The purpose of this paper is to examine the role of permanent income in explaining aggregate consumption expenditure in Australia using a variety of tests. One test uses a modification of the approach taken by Hall (1978). An advantage of the Hall approach is that with sufficient assumptions, aggregate wealth data is not required to test the role of permanent income. An alternative approach proposed by Hayashi (1981), uses data on non-human wealth. The relationship between the two approaches is developed in this paper, and applied to test for the roles of permanent and current disposable income in explaining aggregate consumption.
We find that tests extending the Hall and Hayashi approaches both give strong and consistent evidence in favour of the permanent income hypothesis, especially when the aggregate consumption data is recalculated with expenditure on durable goods converted into a flow of consumption services from these goods. However, we also find that there remains a residual, though significant, proportion of consumption expenditure that is explained by current and not permanent income.

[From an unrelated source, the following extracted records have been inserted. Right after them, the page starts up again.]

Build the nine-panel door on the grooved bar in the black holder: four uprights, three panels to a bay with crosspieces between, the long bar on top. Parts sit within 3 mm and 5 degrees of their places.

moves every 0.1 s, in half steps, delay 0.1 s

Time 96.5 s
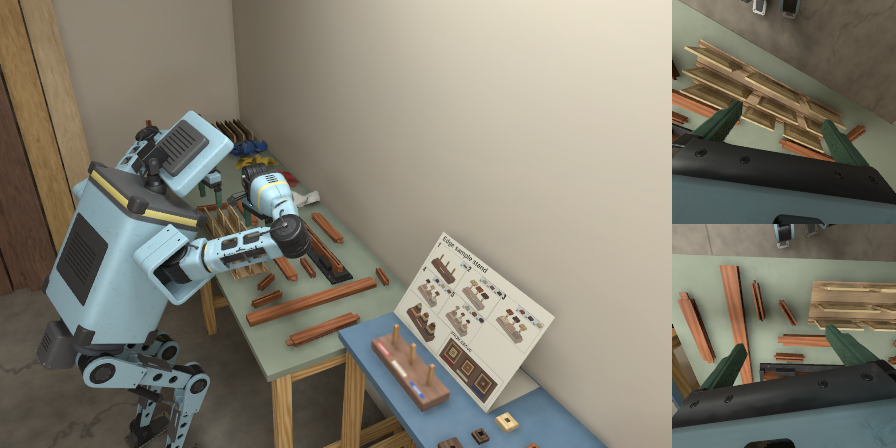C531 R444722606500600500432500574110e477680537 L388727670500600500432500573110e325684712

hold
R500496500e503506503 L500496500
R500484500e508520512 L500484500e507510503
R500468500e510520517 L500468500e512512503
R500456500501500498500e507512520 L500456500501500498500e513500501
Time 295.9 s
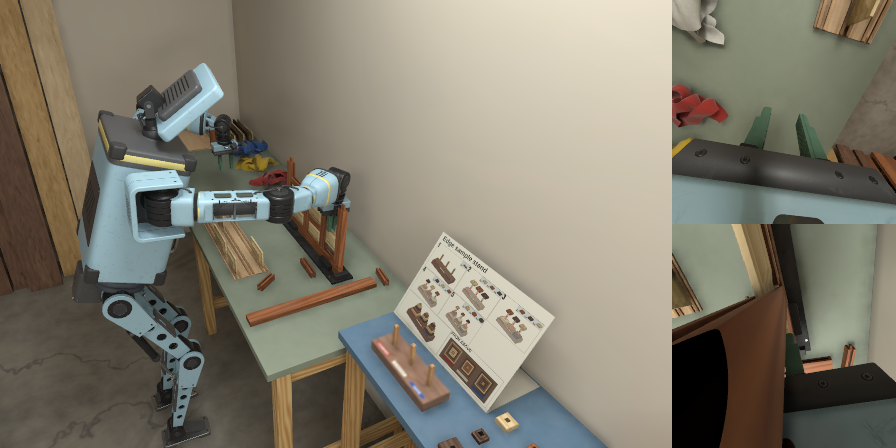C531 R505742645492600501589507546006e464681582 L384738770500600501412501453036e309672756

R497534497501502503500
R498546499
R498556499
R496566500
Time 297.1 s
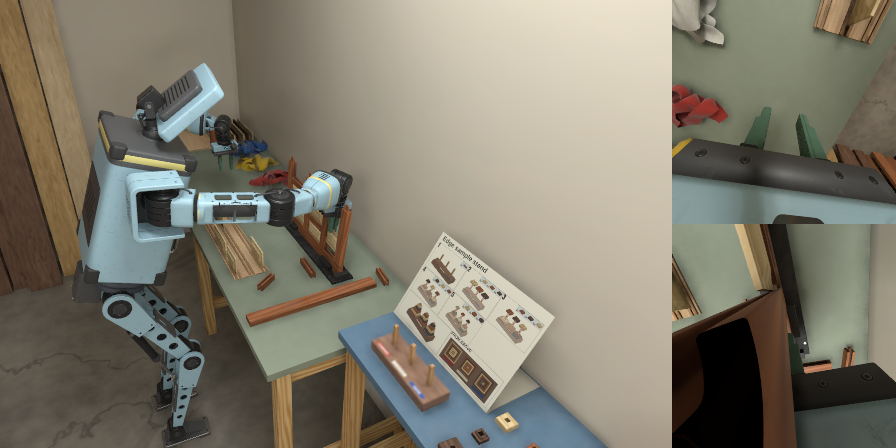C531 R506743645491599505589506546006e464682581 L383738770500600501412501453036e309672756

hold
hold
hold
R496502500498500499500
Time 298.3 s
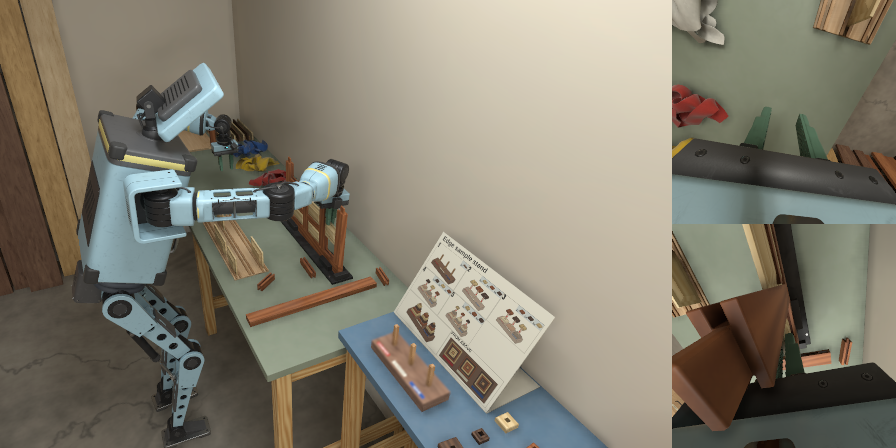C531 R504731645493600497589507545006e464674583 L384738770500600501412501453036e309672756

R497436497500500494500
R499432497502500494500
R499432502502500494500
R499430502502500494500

Section 2 of the paper derives the testable implications of the life cycle hypothesis following the work of Hall (1978), Flavin (1981), Hayashi (1982) and Mankiw and Campbell (1987). By allowing for some proportion of consumers to base their decisions on permanent income and some part on current income, a more general model can be derived. In Section 3, the data which is used to test the theories are discussed. A modification of Hall's approach is tested using quarterly and annual data for the period 1962(1) to 1987(2) and the Hayashi approach is tested using annual data for the period 1961/62 to 1986/87. A conclusion is summarised in Section 4.
Footnote
Summaries of early Australian studies of the consumption-savings decision are provided by Williams (1979) and Freebairn (1976). [1]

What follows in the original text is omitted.